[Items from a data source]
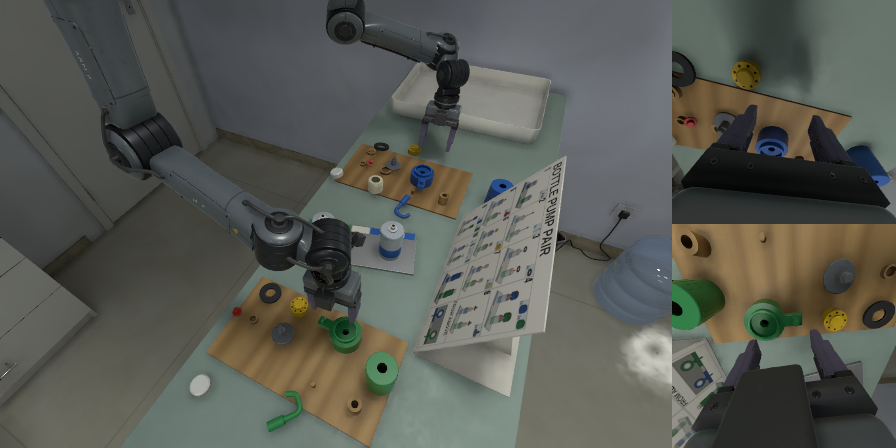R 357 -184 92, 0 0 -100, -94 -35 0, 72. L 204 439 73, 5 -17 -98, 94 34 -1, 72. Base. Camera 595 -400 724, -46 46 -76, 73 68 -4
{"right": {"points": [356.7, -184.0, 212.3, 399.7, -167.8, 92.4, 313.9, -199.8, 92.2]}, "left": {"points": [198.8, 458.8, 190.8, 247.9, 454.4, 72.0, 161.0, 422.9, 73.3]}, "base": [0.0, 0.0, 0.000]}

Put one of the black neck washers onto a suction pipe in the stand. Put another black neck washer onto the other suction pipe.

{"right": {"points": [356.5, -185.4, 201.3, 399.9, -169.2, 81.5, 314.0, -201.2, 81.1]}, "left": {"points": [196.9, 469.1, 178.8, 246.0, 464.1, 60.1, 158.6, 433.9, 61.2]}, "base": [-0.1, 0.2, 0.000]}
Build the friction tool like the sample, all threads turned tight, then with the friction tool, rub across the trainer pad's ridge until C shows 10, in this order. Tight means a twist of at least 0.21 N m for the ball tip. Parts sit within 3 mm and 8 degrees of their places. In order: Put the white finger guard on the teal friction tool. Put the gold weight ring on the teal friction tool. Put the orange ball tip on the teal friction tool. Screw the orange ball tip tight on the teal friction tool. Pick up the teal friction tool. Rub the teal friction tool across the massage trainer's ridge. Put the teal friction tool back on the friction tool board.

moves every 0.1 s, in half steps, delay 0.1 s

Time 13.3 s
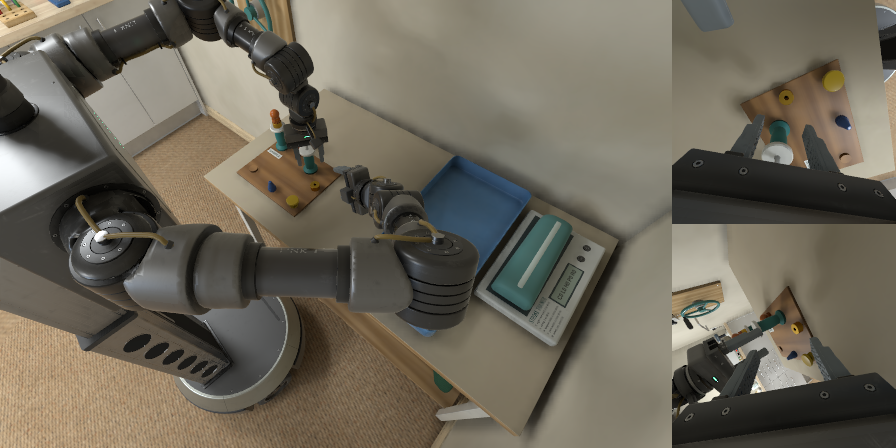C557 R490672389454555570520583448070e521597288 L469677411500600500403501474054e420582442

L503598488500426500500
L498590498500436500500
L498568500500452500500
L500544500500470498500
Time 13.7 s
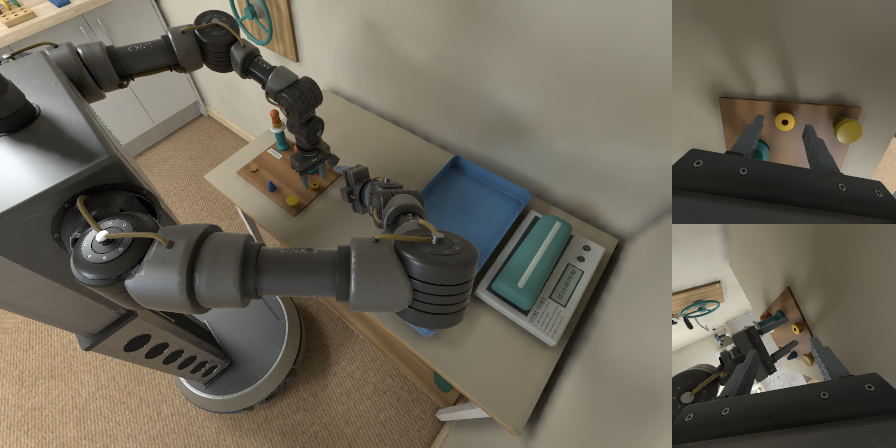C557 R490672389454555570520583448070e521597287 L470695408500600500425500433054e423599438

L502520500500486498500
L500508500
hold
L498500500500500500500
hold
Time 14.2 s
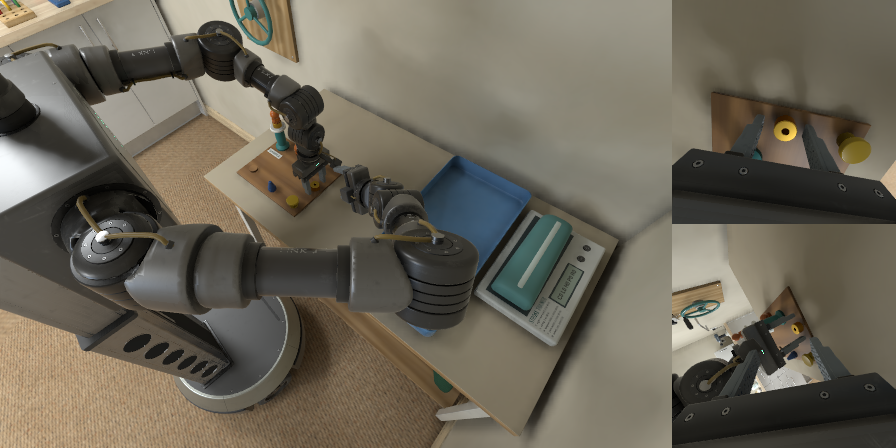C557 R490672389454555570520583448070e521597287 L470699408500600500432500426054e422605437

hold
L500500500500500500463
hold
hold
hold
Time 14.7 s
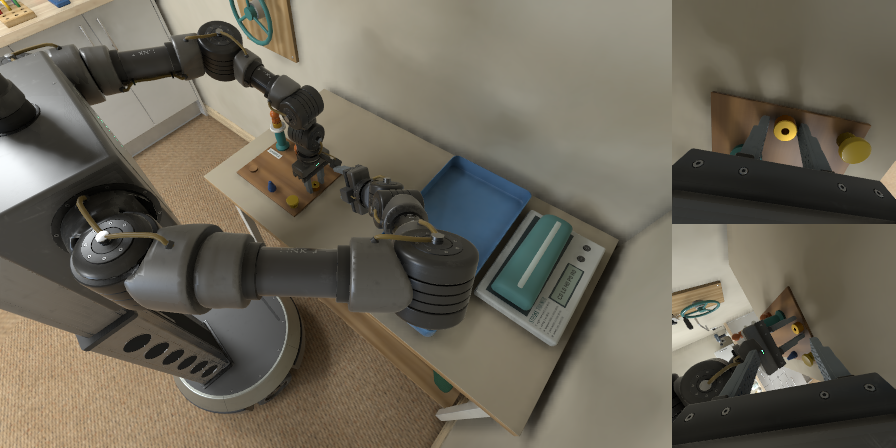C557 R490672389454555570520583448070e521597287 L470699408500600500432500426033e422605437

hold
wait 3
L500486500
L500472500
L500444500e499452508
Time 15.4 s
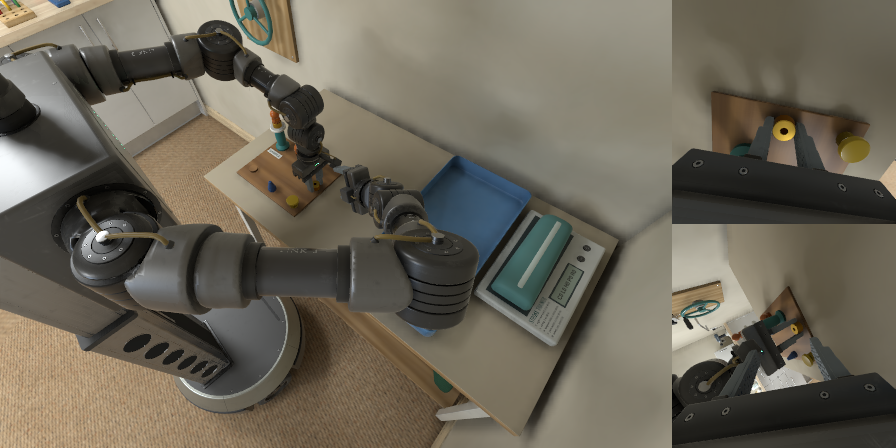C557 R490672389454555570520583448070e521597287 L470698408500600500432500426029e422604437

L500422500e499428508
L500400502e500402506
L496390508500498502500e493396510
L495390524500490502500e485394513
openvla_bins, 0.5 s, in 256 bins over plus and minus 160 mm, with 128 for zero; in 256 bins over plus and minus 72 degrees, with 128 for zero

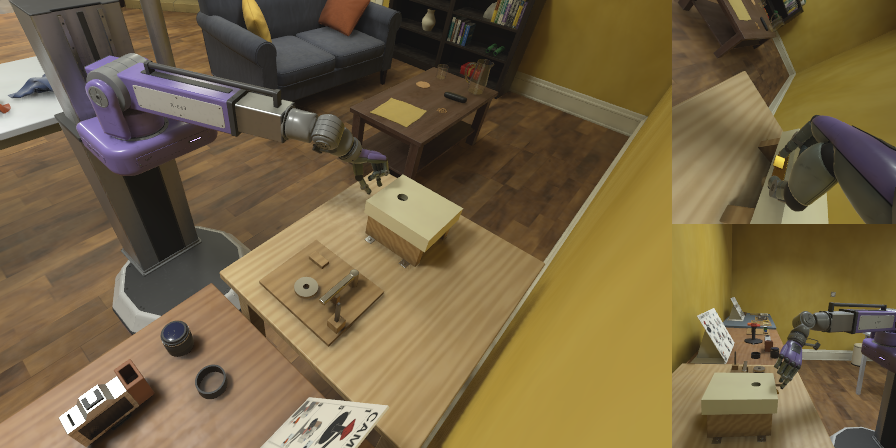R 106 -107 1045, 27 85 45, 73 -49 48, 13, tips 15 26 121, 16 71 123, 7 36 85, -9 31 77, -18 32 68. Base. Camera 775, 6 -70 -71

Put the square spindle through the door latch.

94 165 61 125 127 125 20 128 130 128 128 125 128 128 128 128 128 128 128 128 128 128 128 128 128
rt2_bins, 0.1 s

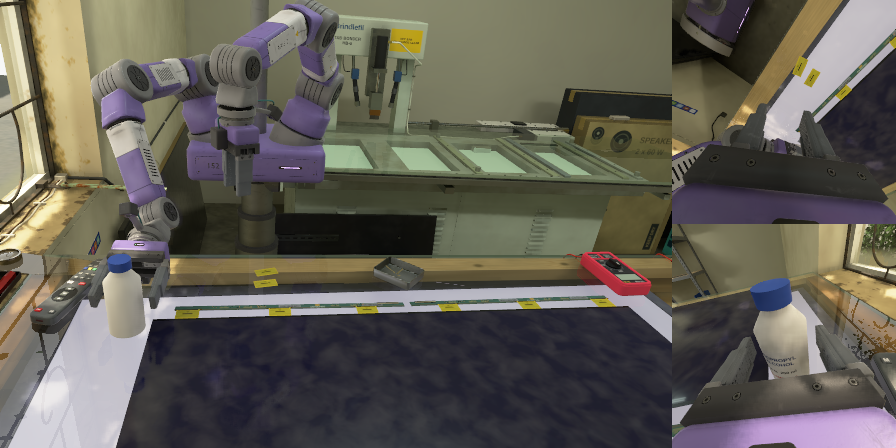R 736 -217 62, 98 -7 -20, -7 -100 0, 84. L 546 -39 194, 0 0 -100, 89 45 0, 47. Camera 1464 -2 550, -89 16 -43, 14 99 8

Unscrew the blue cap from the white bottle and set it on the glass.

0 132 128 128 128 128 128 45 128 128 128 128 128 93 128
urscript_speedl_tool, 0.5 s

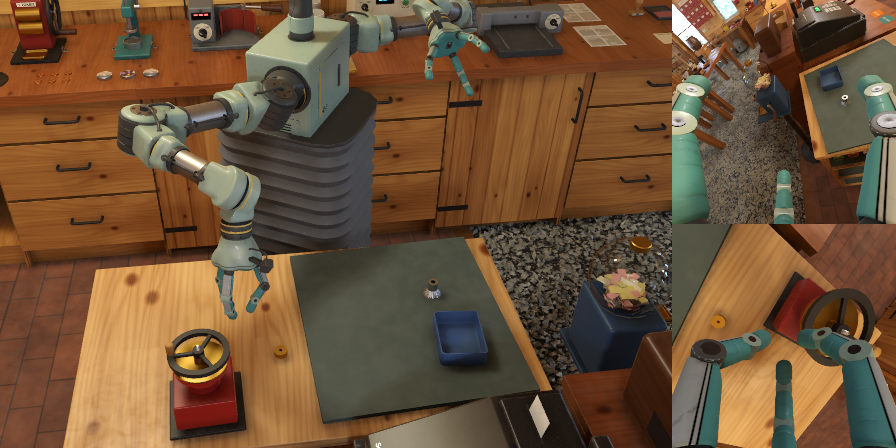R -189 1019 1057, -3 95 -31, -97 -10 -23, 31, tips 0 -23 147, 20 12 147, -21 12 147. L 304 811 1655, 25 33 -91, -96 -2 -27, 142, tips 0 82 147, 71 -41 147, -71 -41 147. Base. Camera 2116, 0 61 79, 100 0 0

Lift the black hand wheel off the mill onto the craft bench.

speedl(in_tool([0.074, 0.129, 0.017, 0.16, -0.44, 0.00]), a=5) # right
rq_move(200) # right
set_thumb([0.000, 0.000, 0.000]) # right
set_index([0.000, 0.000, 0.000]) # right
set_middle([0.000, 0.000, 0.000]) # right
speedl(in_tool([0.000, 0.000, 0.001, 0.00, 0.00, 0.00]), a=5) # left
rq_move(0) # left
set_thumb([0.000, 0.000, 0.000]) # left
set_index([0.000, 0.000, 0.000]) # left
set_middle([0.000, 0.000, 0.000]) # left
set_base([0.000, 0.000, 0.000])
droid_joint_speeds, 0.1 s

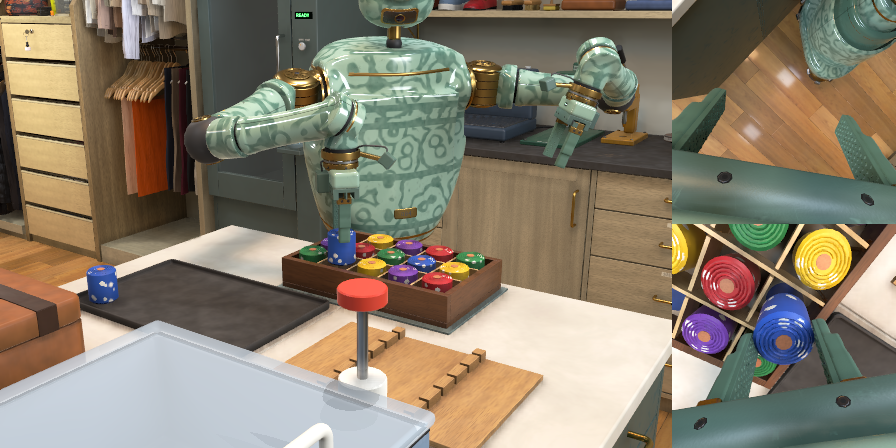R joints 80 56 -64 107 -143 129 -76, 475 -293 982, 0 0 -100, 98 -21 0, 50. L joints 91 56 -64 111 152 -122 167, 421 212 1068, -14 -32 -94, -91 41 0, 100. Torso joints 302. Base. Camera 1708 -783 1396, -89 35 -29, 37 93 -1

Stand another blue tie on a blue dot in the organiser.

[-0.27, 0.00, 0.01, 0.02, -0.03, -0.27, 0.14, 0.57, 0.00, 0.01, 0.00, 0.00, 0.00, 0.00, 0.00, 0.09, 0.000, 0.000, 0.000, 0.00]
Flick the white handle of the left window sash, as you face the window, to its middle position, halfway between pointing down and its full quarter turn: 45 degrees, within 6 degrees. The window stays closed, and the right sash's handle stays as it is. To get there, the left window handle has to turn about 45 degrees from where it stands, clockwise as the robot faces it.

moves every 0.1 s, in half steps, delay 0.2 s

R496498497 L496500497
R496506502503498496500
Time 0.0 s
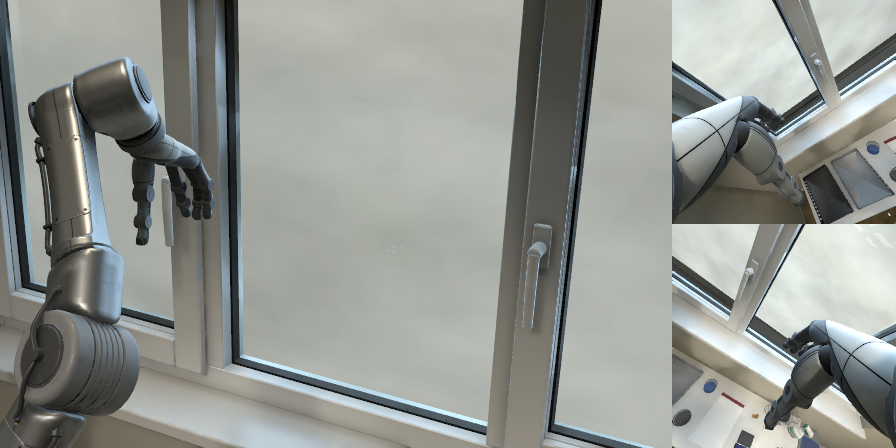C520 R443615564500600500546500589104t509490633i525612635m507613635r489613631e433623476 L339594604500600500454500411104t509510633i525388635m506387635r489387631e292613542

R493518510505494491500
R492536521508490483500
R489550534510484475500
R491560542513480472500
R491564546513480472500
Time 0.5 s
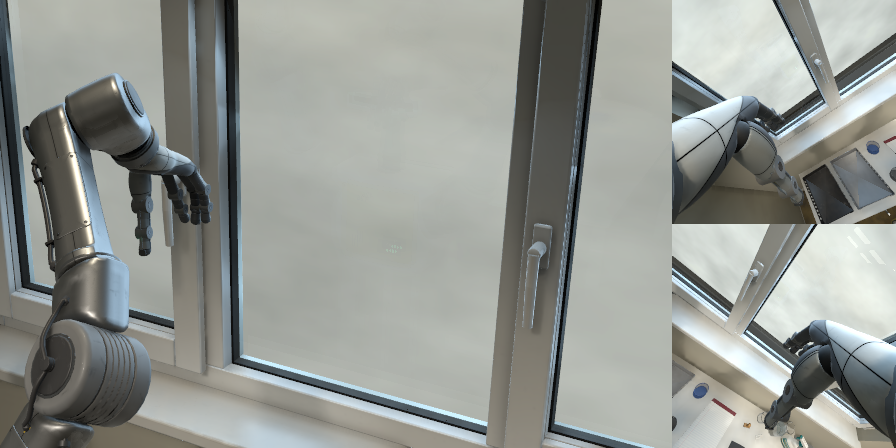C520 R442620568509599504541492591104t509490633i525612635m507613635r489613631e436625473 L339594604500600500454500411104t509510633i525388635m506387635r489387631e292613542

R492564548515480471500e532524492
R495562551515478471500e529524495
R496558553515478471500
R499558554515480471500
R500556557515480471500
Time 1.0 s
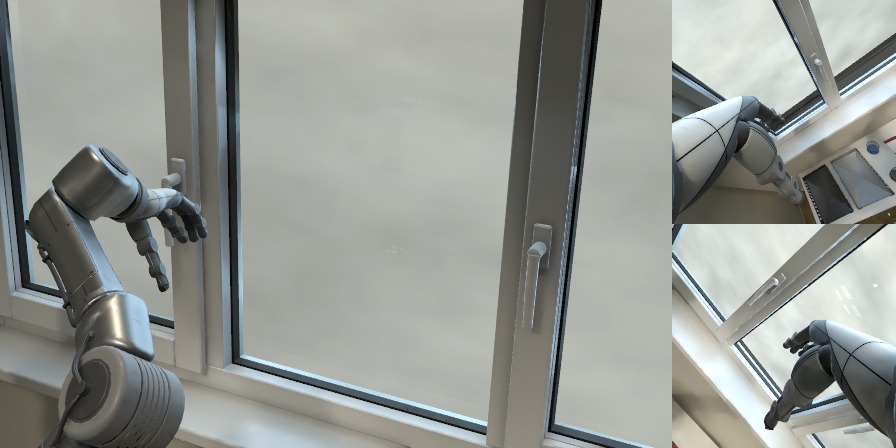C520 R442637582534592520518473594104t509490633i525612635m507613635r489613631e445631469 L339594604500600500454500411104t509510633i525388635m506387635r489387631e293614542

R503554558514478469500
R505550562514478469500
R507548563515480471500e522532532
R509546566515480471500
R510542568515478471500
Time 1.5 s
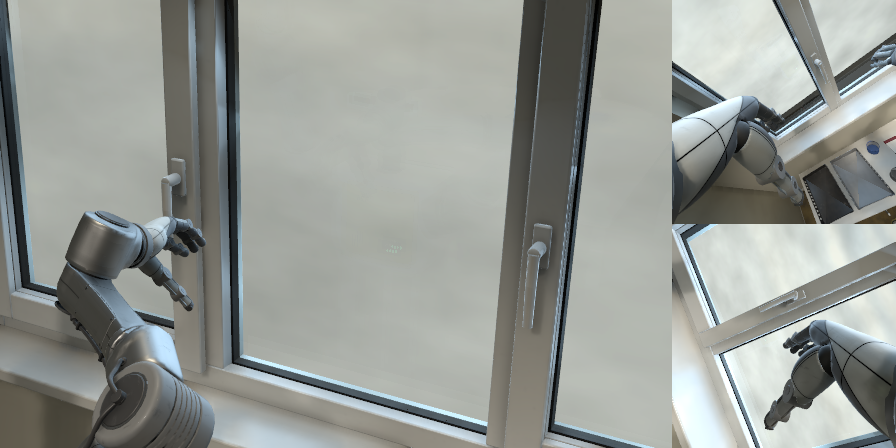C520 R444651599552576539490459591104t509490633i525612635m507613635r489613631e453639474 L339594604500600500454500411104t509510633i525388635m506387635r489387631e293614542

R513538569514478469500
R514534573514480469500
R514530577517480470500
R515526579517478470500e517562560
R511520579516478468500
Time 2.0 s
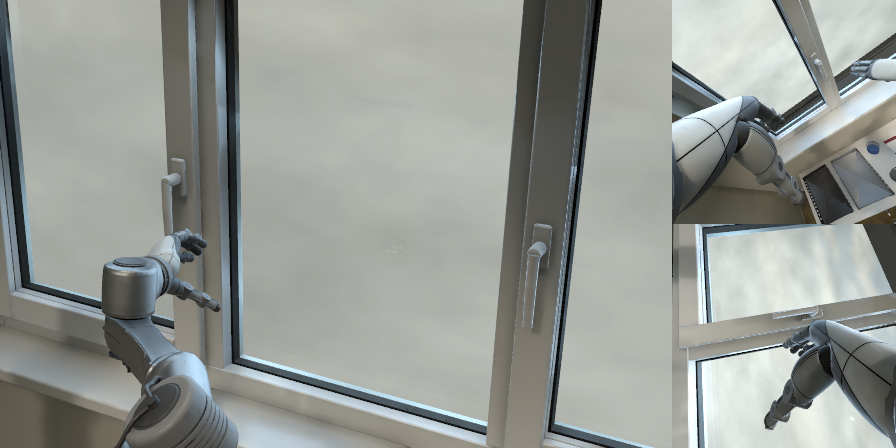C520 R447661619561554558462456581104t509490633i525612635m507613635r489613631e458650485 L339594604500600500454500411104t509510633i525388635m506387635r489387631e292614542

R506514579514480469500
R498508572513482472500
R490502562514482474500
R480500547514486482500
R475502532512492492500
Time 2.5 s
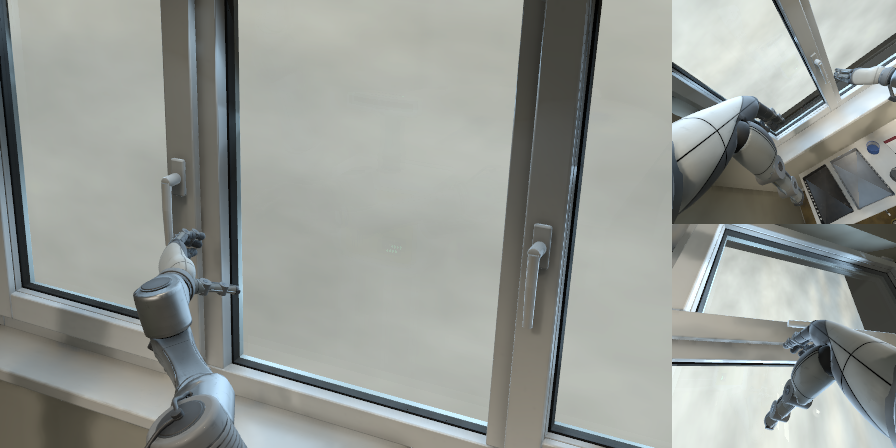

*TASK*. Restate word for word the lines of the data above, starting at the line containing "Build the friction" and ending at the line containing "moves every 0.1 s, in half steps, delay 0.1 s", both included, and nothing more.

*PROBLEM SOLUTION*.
Build the friction tool like the sample, all threads turned tight, then with the friction tool, rub across the trainer pad's ridge until C shows 10, in this order. Tight means a twist of at least 0.21 N m for the ball tip. Parts sit within 3 mm and 8 degrees of their places. In order: Put the white finger guard on the teal friction tool. Put the gold weight ring on the teal friction tool. Put the orange ball tip on the teal friction tool. Screw the orange ball tip tight on the teal friction tool. Pick up the teal friction tool. Rub the teal friction tool across the massage trainer's ridge. Put the teal friction tool back on the friction tool board.

moves every 0.1 s, in half steps, delay 0.1 s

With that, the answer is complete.